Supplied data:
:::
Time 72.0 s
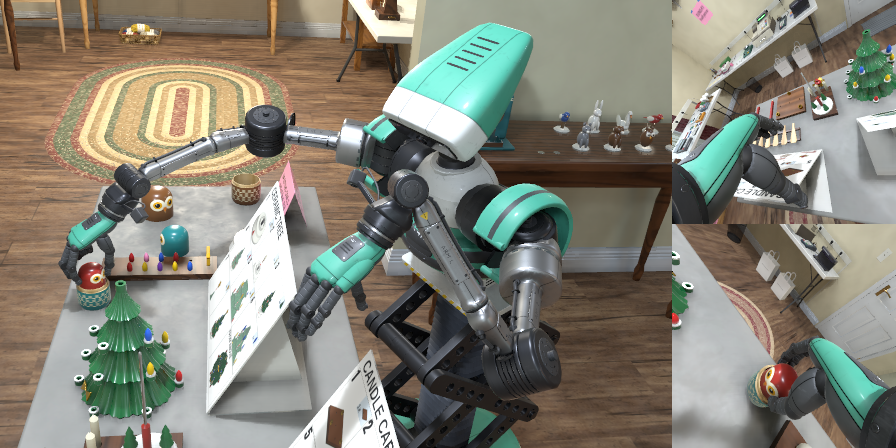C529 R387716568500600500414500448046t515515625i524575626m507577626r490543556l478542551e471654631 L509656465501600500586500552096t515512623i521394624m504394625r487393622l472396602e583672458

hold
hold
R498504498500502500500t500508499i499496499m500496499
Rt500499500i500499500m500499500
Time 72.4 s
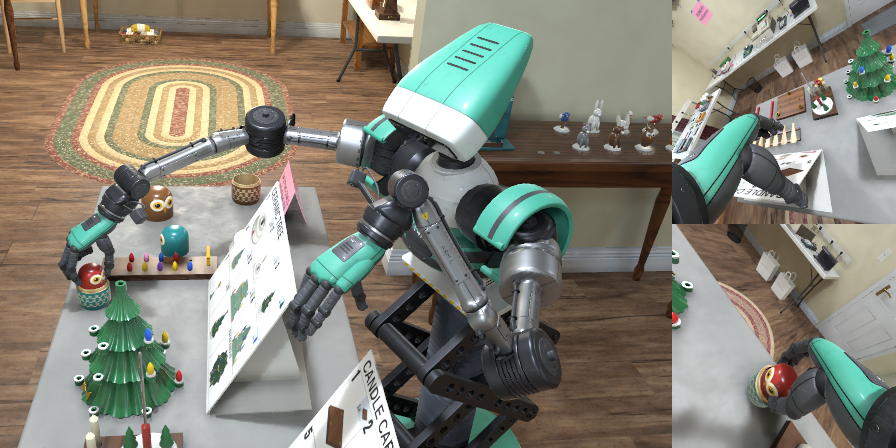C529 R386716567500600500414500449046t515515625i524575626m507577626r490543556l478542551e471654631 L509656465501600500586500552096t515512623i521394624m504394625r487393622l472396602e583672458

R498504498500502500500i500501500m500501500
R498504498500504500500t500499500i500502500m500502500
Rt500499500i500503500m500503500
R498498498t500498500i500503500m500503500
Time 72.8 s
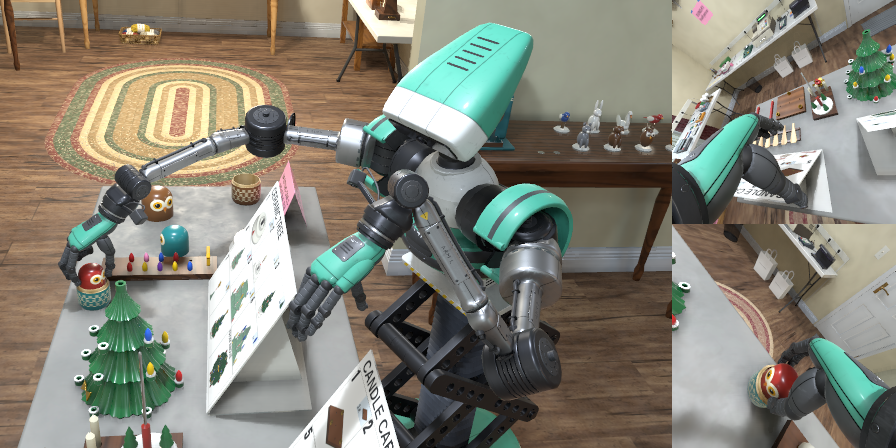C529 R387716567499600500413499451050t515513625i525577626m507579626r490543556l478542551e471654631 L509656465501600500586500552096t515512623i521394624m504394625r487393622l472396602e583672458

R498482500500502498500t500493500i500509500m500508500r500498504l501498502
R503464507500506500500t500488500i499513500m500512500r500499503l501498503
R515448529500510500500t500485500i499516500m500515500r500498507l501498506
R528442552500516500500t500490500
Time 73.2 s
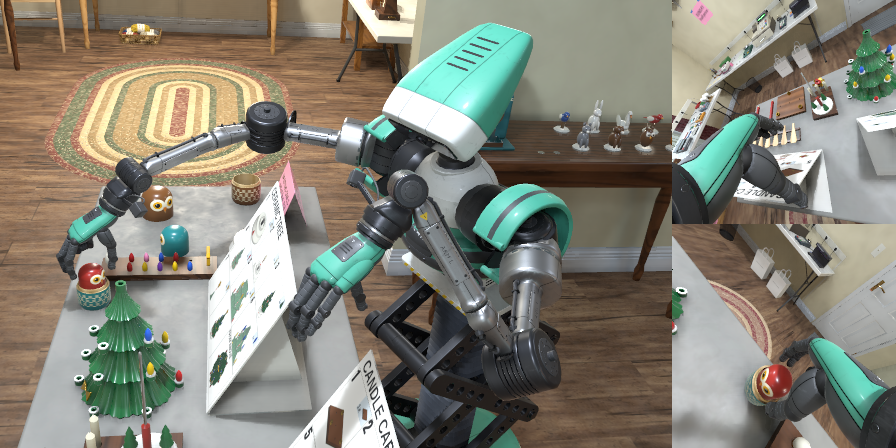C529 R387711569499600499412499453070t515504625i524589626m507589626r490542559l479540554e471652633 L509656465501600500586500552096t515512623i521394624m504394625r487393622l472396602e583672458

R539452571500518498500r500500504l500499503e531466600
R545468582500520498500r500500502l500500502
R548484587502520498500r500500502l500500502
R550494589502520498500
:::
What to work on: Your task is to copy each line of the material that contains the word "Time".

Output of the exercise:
Time 72.0 s
Time 72.4 s
Time 72.8 s
Time 73.2 s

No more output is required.